For this work, we did not create a δHBV^multi model (in the same vein as LSTM^multi) using all forcings as an input to a single model, since a similar experiment has already been conducted by Sawadekar et al. (2025). We also did not examine “seed” combinations of a δHBV^multi as we believed they would not result in a significant performance boost (unlike that seen with LSTM^multi), because LSTM has high variability and low bias, while δHBV has lower variance and potentially higher bias. As a result, random seeds would likely not create large enough perturbations for δHBV and wouldn't bring the benefits seen with ${LSTM}_{seed}^{multi}$ . To achieve an equivalent perturbation level for δHBV, it may be necessary to incorporate multiple distinct hydrological models, such as SAC-SMA, PRMS, and GR4J, similar to the approach implemented in the Framework for Understanding Structural Errors (FUSE) (Clark et al., 2008). Work is ongoing to create a combination of a series of differentiable process-based models, which is expected to produce a further improved ensemble with great interpretability. Given the success of cross-model-type ensembles shown in this work, we also encourage further exploration of ensemble simulations involving models with other distinct mechanisms.

4 Summary and conclusions

This study comprehensively analyzes ensemble combinations of two advanced model types (LSTM and δHBV), each with distinct mechanisms, for streamflow simulation across 531 basins in the US. Three meteorological forcing datasets (Daymet, NLDAS, and Maurer) are employed to fully capture the characteristics of the two models. Their applications are also tested in two distinct ways: (1) by feeding all diverse forcing datasets simultaneously into a single LSTM model, and (2) by ensembling the outputs of multiple LSTM models, each trained separately using a single forcing dataset. The performance of ensemble simulations was evaluated under three distinct testing scenarios (temporal, PUB, and PUR tests), surpassing the previous highest performances. Our findings enhance the understanding of how to effectively utilize diverse model types and multi-source datasets to improve streamflow simulations. The principal conclusions are:

Cross-model-type ensembles (LSTM + δHBV) consistently outperformed single-model approaches across all test scenarios, setting new performance benchmarks on the CAMELS dataset. These ensembles demonstrated the complementarity of data-driven (LSTM) and physics-informed (δHBV) approaches in capturing diverse hydrological behaviors.
Ensembling models trained on different forcing datasets proved more effective than using multiple forcing datasets as simultaneous inputs to a single model. This suggests that separate training allows each model to capture unique features contained in each forcing dataset, which can then be effectively leveraged in the ensemble.
δHBV provided significant benefits to ensemble simulations on spatial generalization. Ensembling LSTM with δHBV showed increasing benefits as generalization challenges increased, from temporal to spatial interpolation (PUB) to spatial extrapolation (PUR) tests. This underscores the value of physics-informed constraints in improving model transferability to ungauged basins and regions.
While ensemble methods significantly improved overall performance, they did not fully mitigate consistent deficiencies in certain challenging areas (e.g., regions with high dam density or heterogeneous hydrogeological conditions). This indicates areas for future model development.

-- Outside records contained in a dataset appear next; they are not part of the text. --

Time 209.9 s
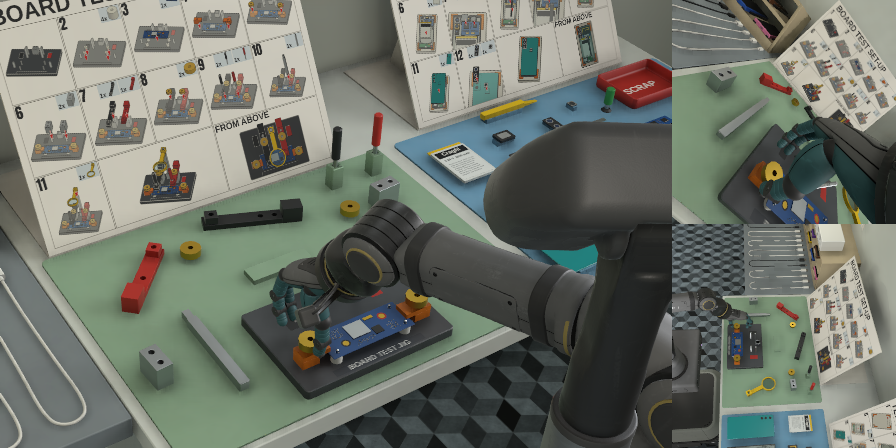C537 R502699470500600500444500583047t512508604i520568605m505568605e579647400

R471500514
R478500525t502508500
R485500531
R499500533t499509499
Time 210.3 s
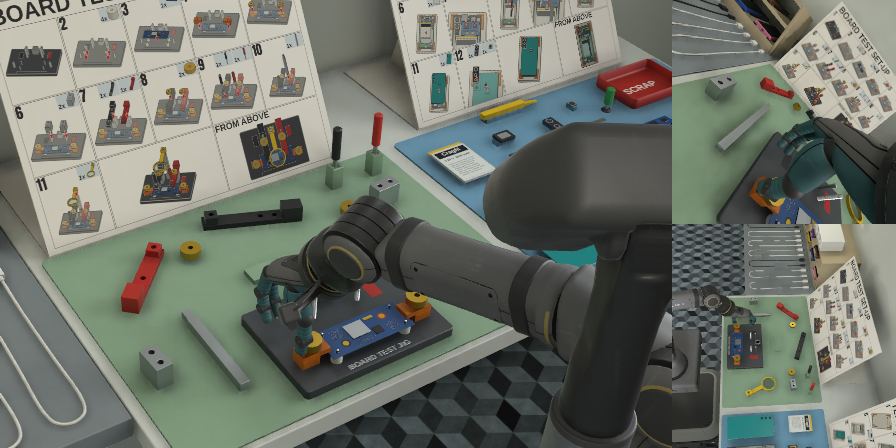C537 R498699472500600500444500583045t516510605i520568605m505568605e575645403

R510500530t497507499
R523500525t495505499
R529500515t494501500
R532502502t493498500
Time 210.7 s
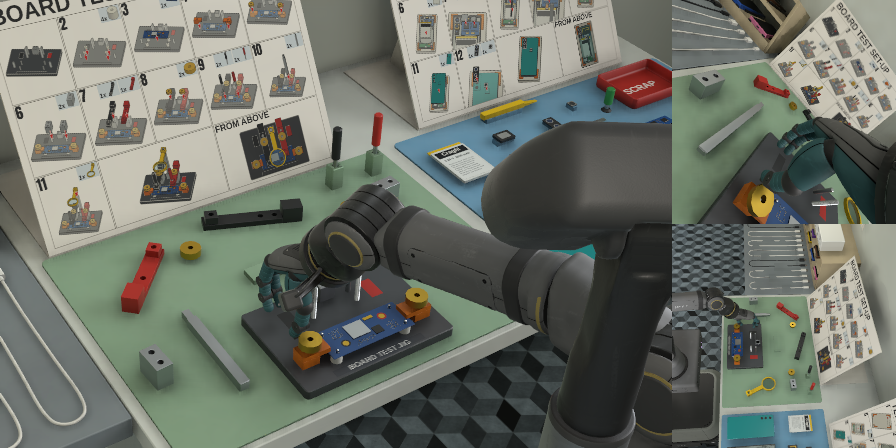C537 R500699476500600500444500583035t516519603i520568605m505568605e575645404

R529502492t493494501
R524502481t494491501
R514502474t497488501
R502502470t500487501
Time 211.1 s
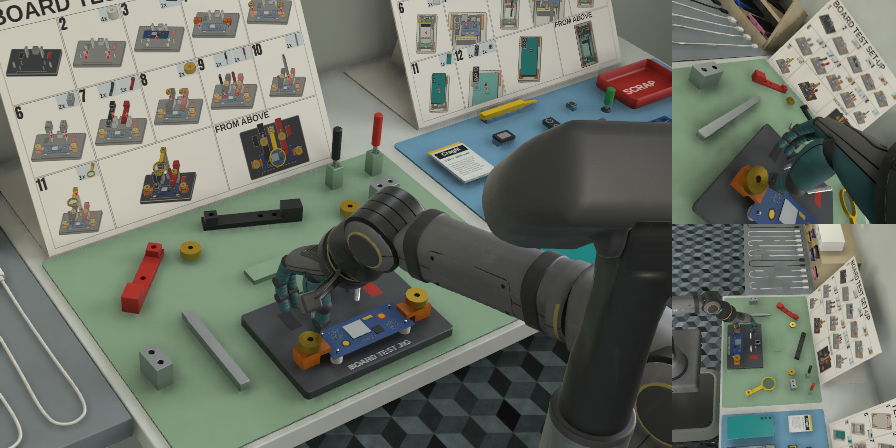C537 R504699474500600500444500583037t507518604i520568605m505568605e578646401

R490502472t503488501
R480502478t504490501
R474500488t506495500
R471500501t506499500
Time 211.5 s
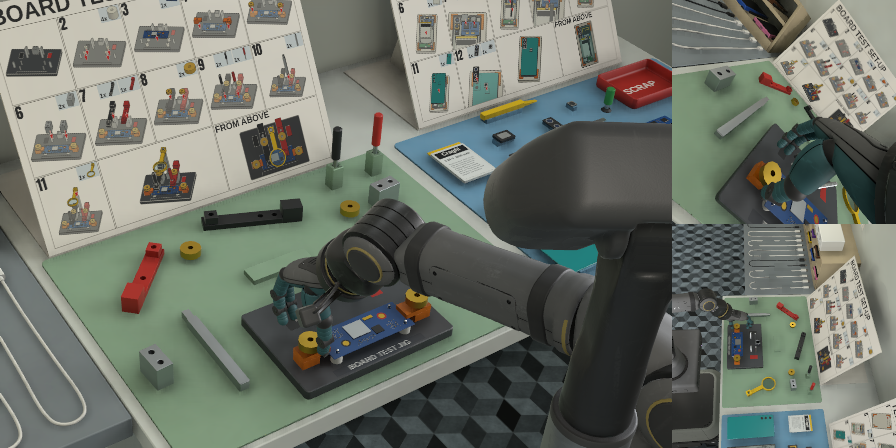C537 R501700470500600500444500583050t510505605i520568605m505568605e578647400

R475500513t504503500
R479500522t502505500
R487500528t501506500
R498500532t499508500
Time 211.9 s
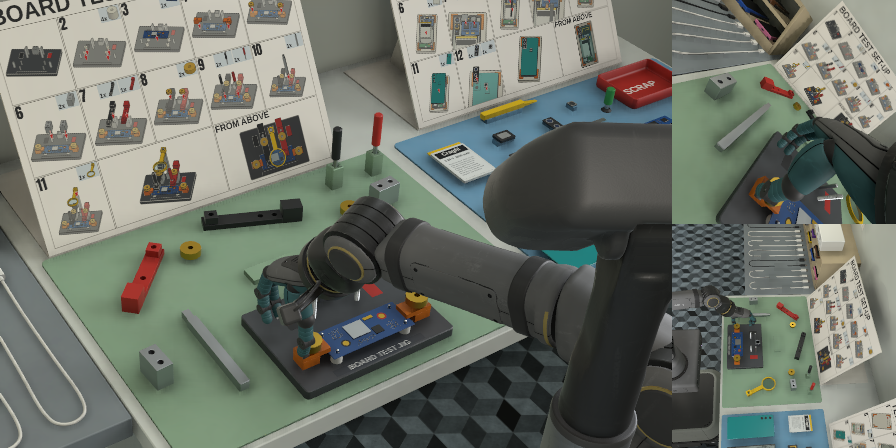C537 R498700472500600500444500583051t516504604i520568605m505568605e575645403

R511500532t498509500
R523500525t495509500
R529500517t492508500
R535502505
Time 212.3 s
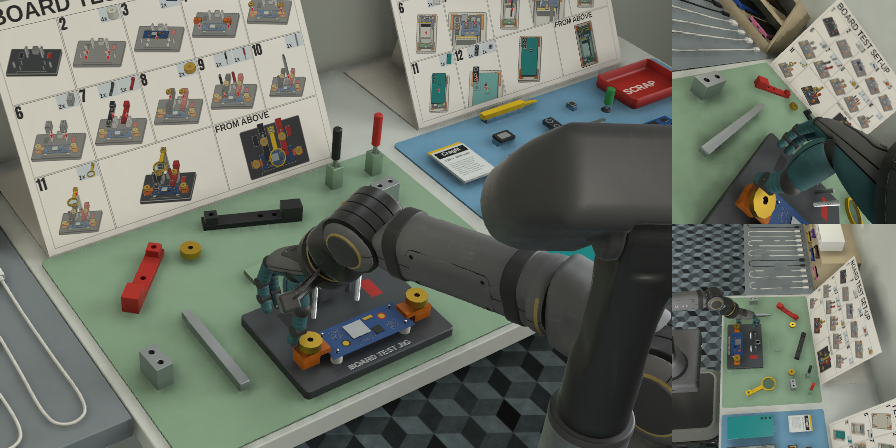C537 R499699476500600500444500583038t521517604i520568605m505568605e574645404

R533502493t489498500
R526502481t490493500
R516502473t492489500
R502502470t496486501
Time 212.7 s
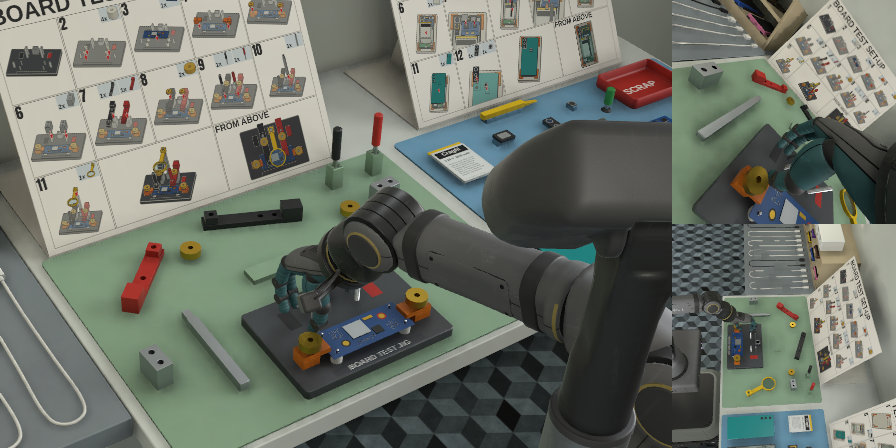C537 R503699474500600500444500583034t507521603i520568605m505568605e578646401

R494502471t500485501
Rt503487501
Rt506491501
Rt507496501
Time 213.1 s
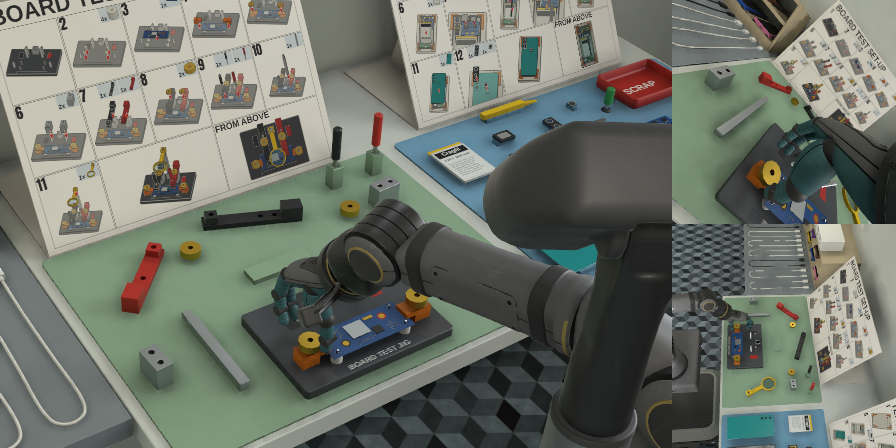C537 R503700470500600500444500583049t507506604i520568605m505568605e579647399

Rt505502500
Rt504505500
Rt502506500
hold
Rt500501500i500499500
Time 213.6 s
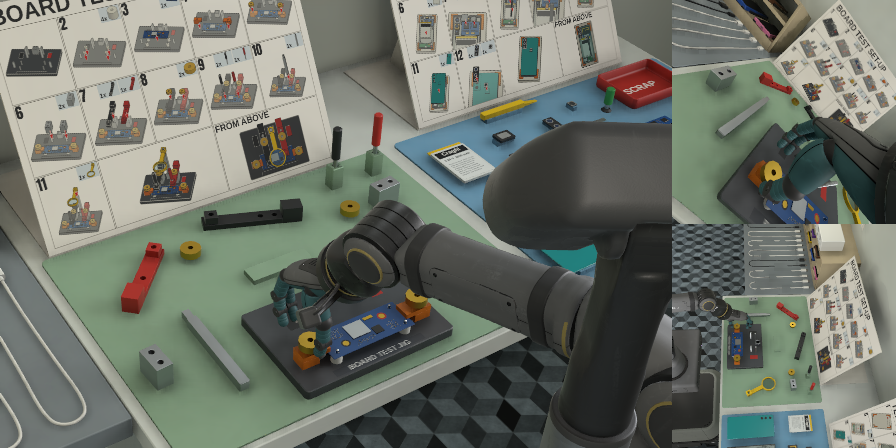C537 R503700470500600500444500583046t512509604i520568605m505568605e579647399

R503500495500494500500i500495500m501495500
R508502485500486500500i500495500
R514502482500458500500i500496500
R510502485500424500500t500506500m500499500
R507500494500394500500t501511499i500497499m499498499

These findings have important implications for hydrological modeling and water resources management. The improved accuracy and spatial generalization of our ensemble approach can enhance streamflow predictions, benefiting water resources planning and management, particularly in data-scarce regions. Our results also suggest that future hydrological model development should focus on combining data-driven and physics-based approaches to improve model generalizability across diverse conditions. The superior performance of ensembling models with different forcing datasets over using merged forcings as a single input highlights the risk of indiscriminately feeding all available data into one data-driven model. While computational demands certainly require consideration, the potential improvements in prediction accuracy offer significant value for both research and operational applications. Future work should focus on refining these ensemble techniques, addressing model limitations in challenging regions, and exploring ensemble implementation in operational settings.

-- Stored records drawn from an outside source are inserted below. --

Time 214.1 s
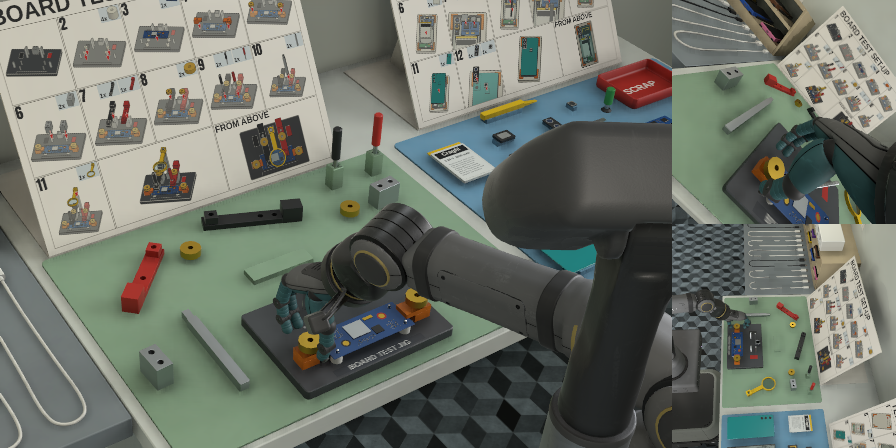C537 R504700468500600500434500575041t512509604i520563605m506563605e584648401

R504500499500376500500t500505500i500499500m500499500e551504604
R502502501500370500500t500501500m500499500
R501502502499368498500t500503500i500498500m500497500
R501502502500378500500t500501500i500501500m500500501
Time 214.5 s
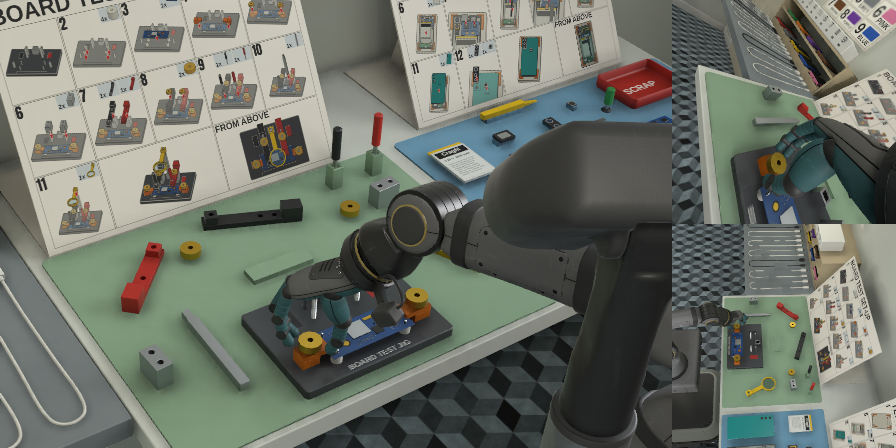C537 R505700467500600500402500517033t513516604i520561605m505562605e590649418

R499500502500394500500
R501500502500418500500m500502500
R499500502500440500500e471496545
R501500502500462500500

Appendix A: Detailed processes of HBV employed in this study

The Hydrologiska Byråns Vattenbalansavdelning (HBV) model (Aghakouchak and Habib, 2010; Beck et al., 2020; Bergström, 1976, 1992) is a simple yet effective bucket-type hydrologic model that simulates hydrologic components including snow water equivalent, soil moisture, groundwater storage, evapotranspiration, quick flow, baseflow, and total streamflow.

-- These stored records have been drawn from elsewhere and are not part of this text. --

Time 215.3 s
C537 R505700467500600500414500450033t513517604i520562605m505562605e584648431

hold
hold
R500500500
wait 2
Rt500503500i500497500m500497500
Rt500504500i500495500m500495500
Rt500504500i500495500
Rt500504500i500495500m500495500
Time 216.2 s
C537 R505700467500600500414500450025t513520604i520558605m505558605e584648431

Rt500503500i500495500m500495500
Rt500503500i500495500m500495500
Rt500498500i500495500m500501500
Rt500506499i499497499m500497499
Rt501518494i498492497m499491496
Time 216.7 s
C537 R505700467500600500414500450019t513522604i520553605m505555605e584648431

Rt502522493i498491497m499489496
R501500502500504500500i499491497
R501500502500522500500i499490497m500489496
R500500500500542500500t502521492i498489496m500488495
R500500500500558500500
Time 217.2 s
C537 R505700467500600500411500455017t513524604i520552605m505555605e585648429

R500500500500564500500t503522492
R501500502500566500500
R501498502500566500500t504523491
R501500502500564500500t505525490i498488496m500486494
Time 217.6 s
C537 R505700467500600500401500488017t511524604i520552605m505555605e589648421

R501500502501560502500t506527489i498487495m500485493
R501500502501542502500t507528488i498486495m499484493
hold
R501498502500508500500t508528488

In the following, we describe these processes in detail with their corresponding equations. Uppercase letters denote state variables, while lowercase letters denote parameters. The overall water balance is expressed as Eq. (A1).

\begin{matrix} (A1) & EP - AE - Q_{t} = SN + SM + SUZ + SLZ + LAKE \end{matrix}

where EP is effective precipitation, AE is actual evapotranspiration, Q_t is total simulated runoff, SN is snow storage, SM is soil moisture storage, SUZ and SLZ are the upper and lower groundwater storages, respectively, and LAKE represents lake storage (omitted in this study).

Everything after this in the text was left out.